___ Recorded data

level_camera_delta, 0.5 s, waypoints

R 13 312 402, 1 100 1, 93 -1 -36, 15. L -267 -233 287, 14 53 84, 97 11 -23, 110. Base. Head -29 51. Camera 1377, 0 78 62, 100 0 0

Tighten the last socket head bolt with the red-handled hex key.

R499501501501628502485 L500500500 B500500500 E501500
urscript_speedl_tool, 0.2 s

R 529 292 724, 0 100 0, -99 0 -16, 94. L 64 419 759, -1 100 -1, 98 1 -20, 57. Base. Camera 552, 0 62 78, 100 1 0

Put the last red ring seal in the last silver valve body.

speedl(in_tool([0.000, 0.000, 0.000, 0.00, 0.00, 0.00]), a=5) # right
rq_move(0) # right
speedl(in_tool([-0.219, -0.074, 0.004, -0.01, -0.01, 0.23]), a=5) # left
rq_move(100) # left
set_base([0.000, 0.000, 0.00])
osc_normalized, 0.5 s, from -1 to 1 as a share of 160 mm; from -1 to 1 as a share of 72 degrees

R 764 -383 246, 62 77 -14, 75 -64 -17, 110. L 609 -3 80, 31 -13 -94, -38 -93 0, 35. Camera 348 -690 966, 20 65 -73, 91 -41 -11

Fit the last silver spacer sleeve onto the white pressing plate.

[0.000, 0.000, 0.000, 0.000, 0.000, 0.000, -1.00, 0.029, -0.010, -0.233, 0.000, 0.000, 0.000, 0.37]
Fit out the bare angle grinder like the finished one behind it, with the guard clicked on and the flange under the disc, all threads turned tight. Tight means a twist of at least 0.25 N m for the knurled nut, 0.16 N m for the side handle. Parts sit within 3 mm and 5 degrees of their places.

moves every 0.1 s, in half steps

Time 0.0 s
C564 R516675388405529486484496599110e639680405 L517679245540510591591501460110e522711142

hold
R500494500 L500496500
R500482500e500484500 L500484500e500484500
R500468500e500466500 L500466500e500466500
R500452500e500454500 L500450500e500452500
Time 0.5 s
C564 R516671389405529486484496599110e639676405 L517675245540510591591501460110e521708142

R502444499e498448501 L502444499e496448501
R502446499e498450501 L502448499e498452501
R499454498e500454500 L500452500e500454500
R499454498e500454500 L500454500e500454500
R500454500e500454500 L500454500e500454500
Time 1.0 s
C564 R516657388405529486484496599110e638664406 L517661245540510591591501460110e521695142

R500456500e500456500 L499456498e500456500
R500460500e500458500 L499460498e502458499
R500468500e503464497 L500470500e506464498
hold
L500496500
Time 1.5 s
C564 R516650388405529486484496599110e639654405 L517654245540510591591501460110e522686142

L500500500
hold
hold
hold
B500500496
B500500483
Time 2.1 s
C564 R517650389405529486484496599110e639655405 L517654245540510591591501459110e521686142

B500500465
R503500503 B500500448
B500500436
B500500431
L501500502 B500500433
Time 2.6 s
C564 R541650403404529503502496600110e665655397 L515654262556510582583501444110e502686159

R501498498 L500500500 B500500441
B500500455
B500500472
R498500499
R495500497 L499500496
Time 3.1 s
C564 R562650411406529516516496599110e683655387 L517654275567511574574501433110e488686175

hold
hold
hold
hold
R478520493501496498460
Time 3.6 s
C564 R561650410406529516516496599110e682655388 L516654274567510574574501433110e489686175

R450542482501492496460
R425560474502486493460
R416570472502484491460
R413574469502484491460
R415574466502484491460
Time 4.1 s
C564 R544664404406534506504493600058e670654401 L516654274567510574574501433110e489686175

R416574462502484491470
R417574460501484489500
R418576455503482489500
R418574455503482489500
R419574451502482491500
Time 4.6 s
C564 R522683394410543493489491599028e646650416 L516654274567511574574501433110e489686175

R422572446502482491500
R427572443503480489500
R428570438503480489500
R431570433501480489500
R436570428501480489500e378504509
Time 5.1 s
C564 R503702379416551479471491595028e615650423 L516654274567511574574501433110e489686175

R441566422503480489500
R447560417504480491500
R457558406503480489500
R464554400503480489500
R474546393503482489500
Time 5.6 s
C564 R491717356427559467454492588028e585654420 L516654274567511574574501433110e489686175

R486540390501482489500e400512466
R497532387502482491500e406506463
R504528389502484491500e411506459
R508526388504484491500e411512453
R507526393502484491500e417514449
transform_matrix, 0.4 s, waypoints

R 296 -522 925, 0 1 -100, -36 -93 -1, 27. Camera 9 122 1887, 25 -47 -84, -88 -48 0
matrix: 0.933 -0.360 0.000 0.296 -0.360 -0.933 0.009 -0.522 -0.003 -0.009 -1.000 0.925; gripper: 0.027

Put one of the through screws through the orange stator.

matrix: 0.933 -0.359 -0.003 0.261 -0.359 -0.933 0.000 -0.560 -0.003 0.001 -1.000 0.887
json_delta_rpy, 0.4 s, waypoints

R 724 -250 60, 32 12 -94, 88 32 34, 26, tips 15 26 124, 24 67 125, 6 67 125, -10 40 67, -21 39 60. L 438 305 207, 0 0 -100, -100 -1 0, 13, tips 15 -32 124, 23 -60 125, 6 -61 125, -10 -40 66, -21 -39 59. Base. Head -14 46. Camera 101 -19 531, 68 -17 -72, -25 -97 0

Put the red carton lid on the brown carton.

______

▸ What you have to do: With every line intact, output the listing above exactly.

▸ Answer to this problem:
level_camera_delta, 0.5 s, waypoints

R 13 312 402, 1 100 1, 93 -1 -36, 15. L -267 -233 287, 14 53 84, 97 11 -23, 110. Base. Head -29 51. Camera 1377, 0 78 62, 100 0 0

Tighten the last socket head bolt with the red-handled hex key.

R499501501501628502485 L500500500 B500500500 E501500
urscript_speedl_tool, 0.2 s

R 529 292 724, 0 100 0, -99 0 -16, 94. L 64 419 759, -1 100 -1, 98 1 -20, 57. Base. Camera 552, 0 62 78, 100 1 0

Put the last red ring seal in the last silver valve body.

speedl(in_tool([0.000, 0.000, 0.000, 0.00, 0.00, 0.00]), a=5) # right
rq_move(0) # right
speedl(in_tool([-0.219, -0.074, 0.004, -0.01, -0.01, 0.23]), a=5) # left
rq_move(100) # left
set_base([0.000, 0.000, 0.00])
osc_normalized, 0.5 s, from -1 to 1 as a share of 160 mm; from -1 to 1 as a share of 72 degrees

R 764 -383 246, 62 77 -14, 75 -64 -17, 110. L 609 -3 80, 31 -13 -94, -38 -93 0, 35. Camera 348 -690 966, 20 65 -73, 91 -41 -11

Fit the last silver spacer sleeve onto the white pressing plate.

[0.000, 0.000, 0.000, 0.000, 0.000, 0.000, -1.00, 0.029, -0.010, -0.233, 0.000, 0.000, 0.000, 0.37]
Fit out the bare angle grinder like the finished one behind it, with the guard clicked on and the flange under the disc, all threads turned tight. Tight means a twist of at least 0.25 N m for the knurled nut, 0.16 N m for the side handle. Parts sit within 3 mm and 5 degrees of their places.

moves every 0.1 s, in half steps

Time 0.0 s
C564 R516675388405529486484496599110e639680405 L517679245540510591591501460110e522711142

hold
R500494500 L500496500
R500482500e500484500 L500484500e500484500
R500468500e500466500 L500466500e500466500
R500452500e500454500 L500450500e500452500
Time 0.5 s
C564 R516671389405529486484496599110e639676405 L517675245540510591591501460110e521708142

R502444499e498448501 L502444499e496448501
R502446499e498450501 L502448499e498452501
R499454498e500454500 L500452500e500454500
R499454498e500454500 L500454500e500454500
R500454500e500454500 L500454500e500454500
Time 1.0 s
C564 R516657388405529486484496599110e638664406 L517661245540510591591501460110e521695142

R500456500e500456500 L499456498e500456500
R500460500e500458500 L499460498e502458499
R500468500e503464497 L500470500e506464498
hold
L500496500
Time 1.5 s
C564 R516650388405529486484496599110e639654405 L517654245540510591591501460110e522686142

L500500500
hold
hold
hold
B500500496
B500500483
Time 2.1 s
C564 R517650389405529486484496599110e639655405 L517654245540510591591501459110e521686142

B500500465
R503500503 B500500448
B500500436
B500500431
L501500502 B500500433
Time 2.6 s
C564 R541650403404529503502496600110e665655397 L515654262556510582583501444110e502686159

R501498498 L500500500 B500500441
B500500455
B500500472
R498500499
R495500497 L499500496
Time 3.1 s
C564 R562650411406529516516496599110e683655387 L517654275567511574574501433110e488686175

hold
hold
hold
hold
R478520493501496498460
Time 3.6 s
C564 R561650410406529516516496599110e682655388 L516654274567510574574501433110e489686175

R450542482501492496460
R425560474502486493460
R416570472502484491460
R413574469502484491460
R415574466502484491460
Time 4.1 s
C564 R544664404406534506504493600058e670654401 L516654274567510574574501433110e489686175

R416574462502484491470
R417574460501484489500
R418576455503482489500
R418574455503482489500
R419574451502482491500
Time 4.6 s
C564 R522683394410543493489491599028e646650416 L516654274567511574574501433110e489686175

R422572446502482491500
R427572443503480489500
R428570438503480489500
R431570433501480489500
R436570428501480489500e378504509
Time 5.1 s
C564 R503702379416551479471491595028e615650423 L516654274567511574574501433110e489686175

R441566422503480489500
R447560417504480491500
R457558406503480489500
R464554400503480489500
R474546393503482489500
Time 5.6 s
C564 R491717356427559467454492588028e585654420 L516654274567511574574501433110e489686175

R486540390501482489500e400512466
R497532387502482491500e406506463
R504528389502484491500e411506459
R508526388504484491500e411512453
R507526393502484491500e417514449
transform_matrix, 0.4 s, waypoints

R 296 -522 925, 0 1 -100, -36 -93 -1, 27. Camera 9 122 1887, 25 -47 -84, -88 -48 0
matrix: 0.933 -0.360 0.000 0.296 -0.360 -0.933 0.009 -0.522 -0.003 -0.009 -1.000 0.925; gripper: 0.027

Put one of the through screws through the orange stator.

matrix: 0.933 -0.359 -0.003 0.261 -0.359 -0.933 0.000 -0.560 -0.003 0.001 -1.000 0.887
json_delta_rpy, 0.4 s, waypoints

R 724 -250 60, 32 12 -94, 88 32 34, 26, tips 15 26 124, 24 67 125, 6 67 125, -10 40 67, -21 39 60. L 438 305 207, 0 0 -100, -100 -1 0, 13, tips 15 -32 124, 23 -60 125, 6 -61 125, -10 -40 66, -21 -39 59. Base. Head -14 46. Camera 101 -19 531, 68 -17 -72, -25 -97 0

Put the red carton lid on the brown carton.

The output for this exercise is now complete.